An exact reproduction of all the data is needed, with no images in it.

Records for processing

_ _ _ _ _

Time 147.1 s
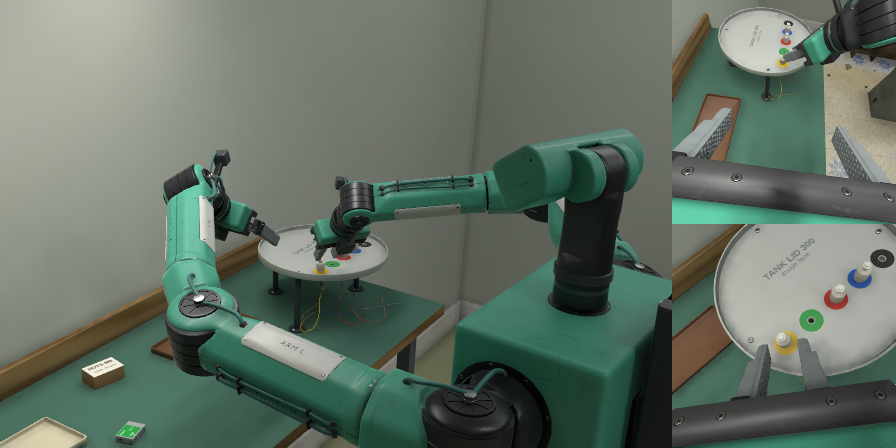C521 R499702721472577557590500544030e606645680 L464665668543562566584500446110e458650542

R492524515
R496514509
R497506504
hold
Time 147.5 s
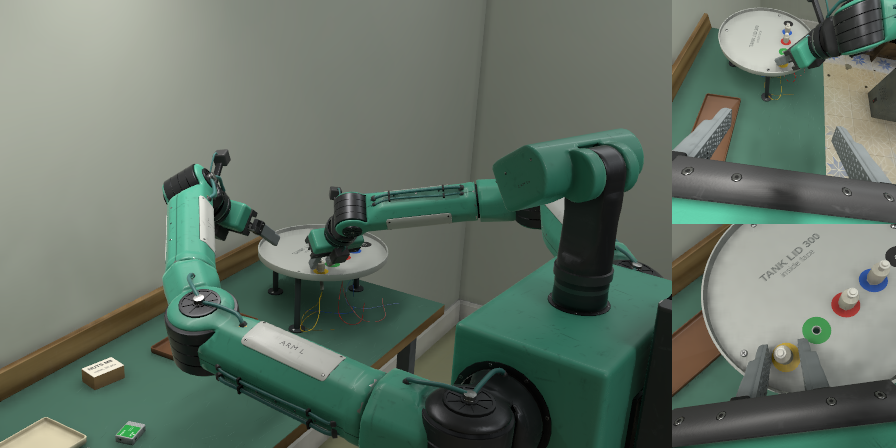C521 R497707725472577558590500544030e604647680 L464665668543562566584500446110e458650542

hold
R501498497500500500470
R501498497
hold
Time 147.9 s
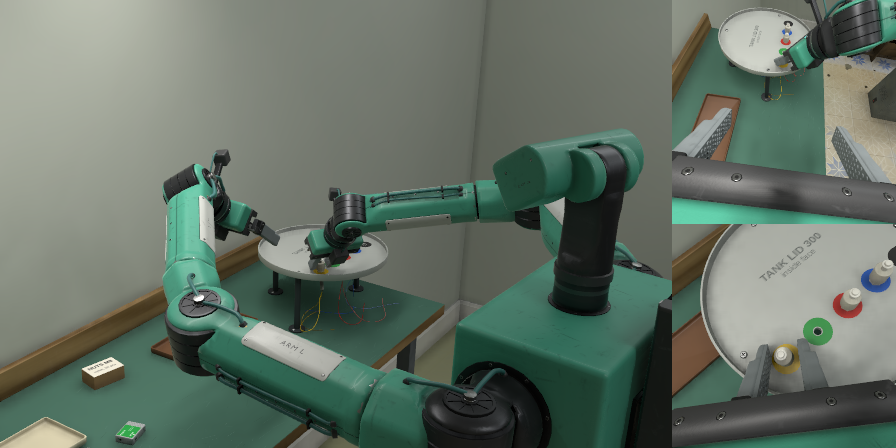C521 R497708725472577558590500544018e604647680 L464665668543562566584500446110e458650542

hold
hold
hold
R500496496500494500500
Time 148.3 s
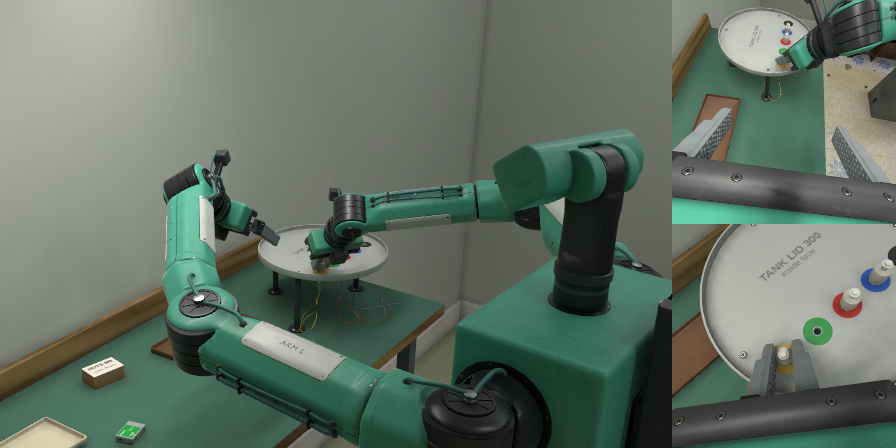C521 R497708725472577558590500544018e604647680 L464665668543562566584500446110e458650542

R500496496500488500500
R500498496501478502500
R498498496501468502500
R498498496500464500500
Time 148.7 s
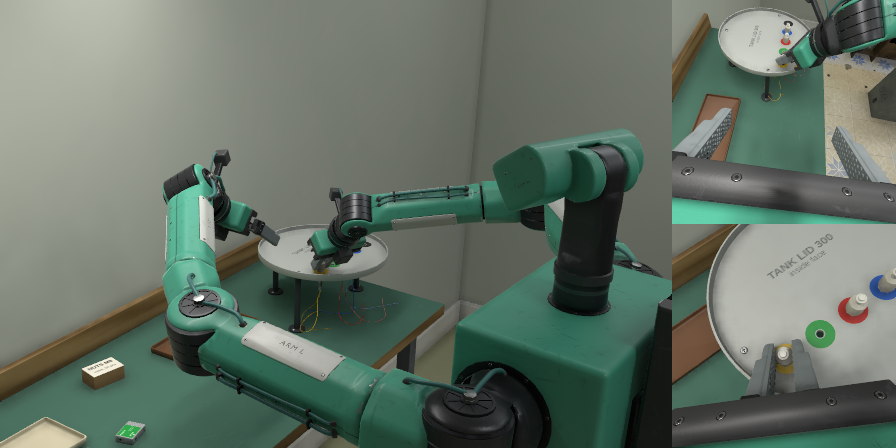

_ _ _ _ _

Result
Time 147.1 s
C521 R499702721472577557590500544030e606645680 L464665668543562566584500446110e458650542

R492524515
R496514509
R497506504
hold
Time 147.5 s
C521 R497707725472577558590500544030e604647680 L464665668543562566584500446110e458650542

hold
R501498497500500500470
R501498497
hold
Time 147.9 s
C521 R497708725472577558590500544018e604647680 L464665668543562566584500446110e458650542

hold
hold
hold
R500496496500494500500
Time 148.3 s
C521 R497708725472577558590500544018e604647680 L464665668543562566584500446110e458650542

R500496496500488500500
R500498496501478502500
R498498496501468502500
R498498496500464500500
Time 148.7 s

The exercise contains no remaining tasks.